0

I have a function that reads an excel file into a dataframe and then I save that dataframe in an s3 bucket using the awswrangler api to_csv function. The excel file has data starting from different rows and columns.

My conversion code looks something like this:

df = wr.s3.read_excel(
              path = 's3://bucket/filepath/', 
              sheet_name = 'sheetname', 
              header = 5, 
              index_col = False).iloc[:, 3:]

wr.s3.to_csv(df, path = "s3://bucket/filepath/', 
                 dataset = True, 
                 filename_prefix = 'sheetname')
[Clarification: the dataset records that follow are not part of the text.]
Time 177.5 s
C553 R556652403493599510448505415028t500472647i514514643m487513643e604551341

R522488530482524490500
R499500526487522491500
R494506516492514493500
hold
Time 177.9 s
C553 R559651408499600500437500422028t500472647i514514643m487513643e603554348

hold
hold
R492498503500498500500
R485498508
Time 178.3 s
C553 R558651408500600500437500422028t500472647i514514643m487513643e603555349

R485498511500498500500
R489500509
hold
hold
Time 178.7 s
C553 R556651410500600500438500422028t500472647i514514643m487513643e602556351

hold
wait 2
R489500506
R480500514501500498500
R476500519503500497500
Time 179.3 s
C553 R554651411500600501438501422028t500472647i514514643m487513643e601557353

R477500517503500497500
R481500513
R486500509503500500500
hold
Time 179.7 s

The code works properly but I am having 2 issues:

  1. The csv outputs an additional index column even though I have specified index_col = False
  2. The file csv output name comes with additional serial numbers which I dont want. I just want something like sheetname.csv. I looked at the documentation and didn't find any good leads on how I can do that.
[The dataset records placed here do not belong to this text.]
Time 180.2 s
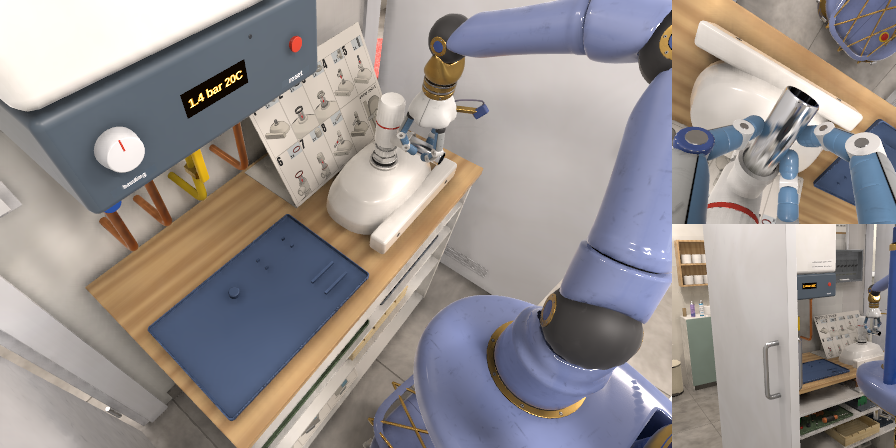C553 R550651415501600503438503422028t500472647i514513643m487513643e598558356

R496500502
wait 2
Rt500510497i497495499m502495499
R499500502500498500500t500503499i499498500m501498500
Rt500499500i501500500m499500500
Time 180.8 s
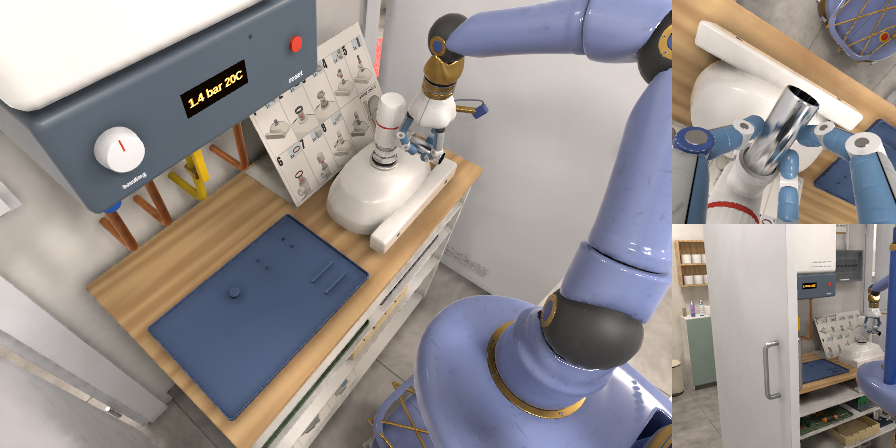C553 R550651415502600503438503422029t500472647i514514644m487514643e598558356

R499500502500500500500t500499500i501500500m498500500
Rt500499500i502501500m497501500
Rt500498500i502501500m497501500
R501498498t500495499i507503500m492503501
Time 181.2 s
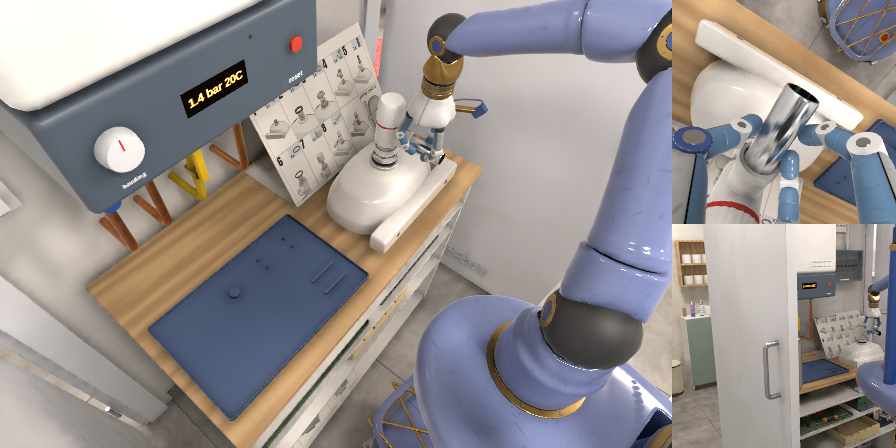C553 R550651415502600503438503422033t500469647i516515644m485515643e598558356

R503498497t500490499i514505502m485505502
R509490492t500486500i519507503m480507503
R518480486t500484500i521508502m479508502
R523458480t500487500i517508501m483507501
The current output looks something like sheetname8f1e8wefdf15f4wgfe5fef46we54f.csv

Murtaza Mohsin
  • 142
  • 1
  • 12

1 Answers1

1

You can specify the full path in the path parameter. You don't need to use filename_prefix at all. Using filename_prefix is why you are getting those extra characters in the filename.

Also, you can disable the index in the output by setting index = False.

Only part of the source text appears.